曾经我捧出一颗真心给她,她弃之如敝履。如今我走了,她却在垃圾堆里找我的碎片。
这就是人性。贱得慌。「似锦。」我收回目光,不再看那场闹剧,转而看向怀里的女人。
「长生宗撑不过今晚。」「一旦护山大阵崩塌,长生宗积攒千年的灵脉就会外泄。到时候,
周围的势力都会像闻到血腥味的鲨鱼一样扑上去。」江似锦挑了挑眉,
眼神变得锐利起来:「所以呢?你想求我救他们?」如果你敢点头,我就立马掐死你。
她的眼神里明晃晃地写着这句话。「不。」我摇了摇头,伸手握住她纤细的手腕,
将她拉近自己。我们的距离极近,鼻尖几乎碰到鼻尖。「我想说,
这是一个吞并长生宗的绝佳机会。」「我知道合欢宗一直想要扩张版图,
但苦于没有正当理由,且长生宗有护山大阵在,易守难攻。」「但今晚过后,
长生宗就是一块没了壳的肥肉。」我也学着她的样子,在她耳边低语,
声音里带着几分算计后的冷意:「我有长生宗所有的布防图,知道他们宝库的开启口诀,
更知道那座大阵唯一的生门在哪里。」「这算是我给你的聘礼。」「江似锦,你要不要?」
江似锦愣住了。她大概没想到,我会做得这么绝。不仅不救,还要亲手递刀子,
帮她把长生宗瓜分干净。她眼中的错愕渐渐退去,取而代之的,
是一抹浓烈到化不开的欣赏和……兴奋。「顾长生啊顾长生……」她反手扣住我的后脑,
加深了这个距离,红唇几乎贴上我的唇瓣。「你真是天生就该入我魔道。」「什么正道栋梁,
什么温润君子,都委屈你了。」「你骨子里,就是个疯子。和我一样的疯子。」
她猛地吻了上来。带着烈酒的辛辣,带着海棠的浓香,更带着一种达成共谋后的狂热。
「这聘礼,我收了。」「作为回礼……」她松开我,气喘吁吁,眼尾泛着动情的潮红,
声音哑得不成样子。「三日后,我要昭告天下。
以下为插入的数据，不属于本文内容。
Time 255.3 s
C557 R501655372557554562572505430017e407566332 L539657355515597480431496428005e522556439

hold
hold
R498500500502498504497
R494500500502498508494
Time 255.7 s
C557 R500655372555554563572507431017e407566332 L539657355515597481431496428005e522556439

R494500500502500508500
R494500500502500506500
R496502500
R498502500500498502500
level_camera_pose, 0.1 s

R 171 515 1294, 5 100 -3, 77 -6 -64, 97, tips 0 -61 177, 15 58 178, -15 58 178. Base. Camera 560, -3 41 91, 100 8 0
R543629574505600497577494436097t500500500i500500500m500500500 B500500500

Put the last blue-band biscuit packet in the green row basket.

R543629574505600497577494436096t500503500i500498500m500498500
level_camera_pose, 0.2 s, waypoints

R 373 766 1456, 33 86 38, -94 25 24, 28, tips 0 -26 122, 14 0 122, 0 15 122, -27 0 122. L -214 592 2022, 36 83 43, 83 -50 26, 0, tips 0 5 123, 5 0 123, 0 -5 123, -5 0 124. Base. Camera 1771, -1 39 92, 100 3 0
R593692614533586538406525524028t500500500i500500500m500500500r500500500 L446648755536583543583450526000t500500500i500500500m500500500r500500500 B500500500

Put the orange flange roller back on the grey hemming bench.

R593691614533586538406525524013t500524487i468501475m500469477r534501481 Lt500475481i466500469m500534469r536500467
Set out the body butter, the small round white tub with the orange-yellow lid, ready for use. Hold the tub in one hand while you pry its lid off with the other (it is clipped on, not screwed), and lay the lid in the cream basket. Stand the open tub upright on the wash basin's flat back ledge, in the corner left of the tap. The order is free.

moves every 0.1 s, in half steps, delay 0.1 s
」「合欢宗女帝大婚,迎娶顾长生为帝君。」
「我要让沈琉璃跪在台下,亲眼看着她弃之如敝履的男人,是如何被我捧在手心里,
受万人朝拜。」07.交易与烙印消息传得比风雪还快。一夜之间,整个修真界都炸了锅。
被长生宗扫地出门的废物弃徒,竟然摇身一变,成了魔道第一女帝的入幕之宾,
甚至还要举办大典结为道侣。这简直是把长生宗的脸皮剥下来,扔在地上踩。
而作为当事人的我,此刻正坐在合欢宗最高的观星台上,任由江似锦摆弄。「别动。」
她手里拿着一支眉笔,正细致地为我描眉。我们离得很近。近到我能看清她脸上细微的绒毛,
能闻到她身上那股仿佛渗入骨髓的幽香。她的神情专注得可怕,仿佛手里画的不是眉毛,
而是一幅绝世名画。「你知不知道,外面现在传成什么样了?」我无奈地叹了口气,
「他们说我是狐狸精转世,专门吸女帝的精气上位。」「谁敢乱嚼舌根,我就拔了他的舌头。